In one meeting the boy’s homeroom teacher said she was fed up and it was only October. The Principal instructed the teachers to try and turn the negativity around by pointing out the good things the boy did on a daily basis. Sticky notes would be placed on the lounge refrigerator door for the positive behavior exhibited by the boy.

“Mario opened the door for me as I was coming into class.”

“Mario answered a question right in class.”

“Mario raised his hand and asked a question.”

Soon the refrigerator door was plastered with sticky notes and soon the opinion of the teachers of the boy had changed. The boy’s behavior improved along with his relationship with the teachers.
  
The simple acts, of positive reinforcement, how powerful, just think what could happen if there was a systematic diabolical plan to humiliate, and degrade one whole race of people. That is exactly what happened. Southern ex slave holders wanted their assets back one way or another and putting black boys and men in prison by any means for any trivial matter was the way to do it.This changed public opinion of African Americans and especially African American men and created the "rightness of racism." Its OK to treat Black people badly because they are bad people. They are criminals, untrustworthy and worthless. 

After generations of physical and psychological abuse at the hands of white people you are left with 10.4% of the entire African-American male population in the United States aged 25 to 29 incarcerated, by far the largest racial or ethnic group—by comparison, 2.4% of Hispanic men and 1.2% of white men in that same age group were incarcerated. 



 Read more: Prison Population Exceeds Two Million — Infoplease.com http://www.infoplease.com/ipa/A0881455.html#ixzz1mk5O1RTP

Unlike the forced slavery depicted in “Slavery by Another Name,” inmates are not forced into work in fact most of the current inmate population like having a job and making a little money but, someone is making a lot of money on their incarceration. The Prison Industrial Complex is not shrinking its growing. We now have over 2 million people in Federal, State and Local prisons. More than half of those incarcerated are for drug offenses.

New York City politicians have found a new gimmick to shake money, time and dignity out of people of color in their money hungry attempt to “Gentrify” the city. NYPD has become a money maker for the Bloomberg Administration using trickery and racism to garnish the Cities budget. 50,000 people were arrested in NYC last year for simple possession of marijuana. Those arrested are by far are people of color.  
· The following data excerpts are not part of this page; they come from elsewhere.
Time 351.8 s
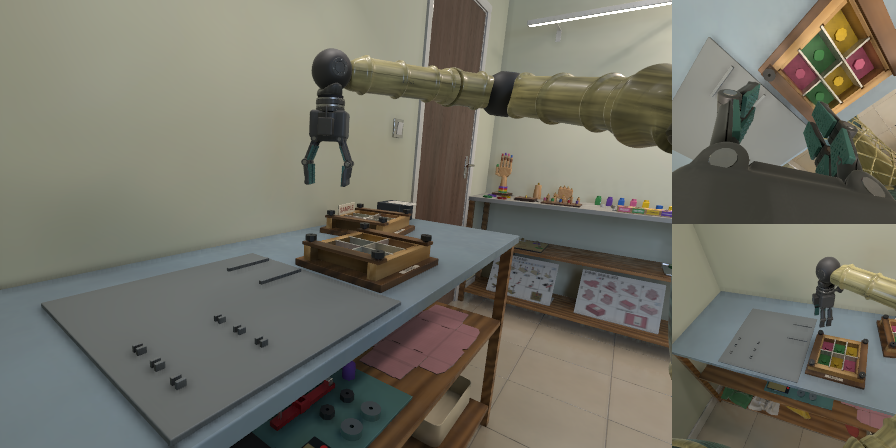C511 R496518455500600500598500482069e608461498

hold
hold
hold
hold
America is still incarcerating black and brown boys and men at an alarming rate this after being born and raised in poverty and like, the southern black men of the past, incarcerated for trivial offenses to supply slave labor, NYC makes you pay for being a man of color, unemployed and poor.

Our society has a choice, like the commercial said, do you want to house, feed, and care for millions of our citizens or do we want to educate, help and mentor the future of our country.  We cannot keep feeding money making enterprises designed to keep people in poverty and isolated from the main stream of society. Every American should have a fair shot at being a viable member of the American experience.  Fairness is the American way; it’s what makes us different than any other land.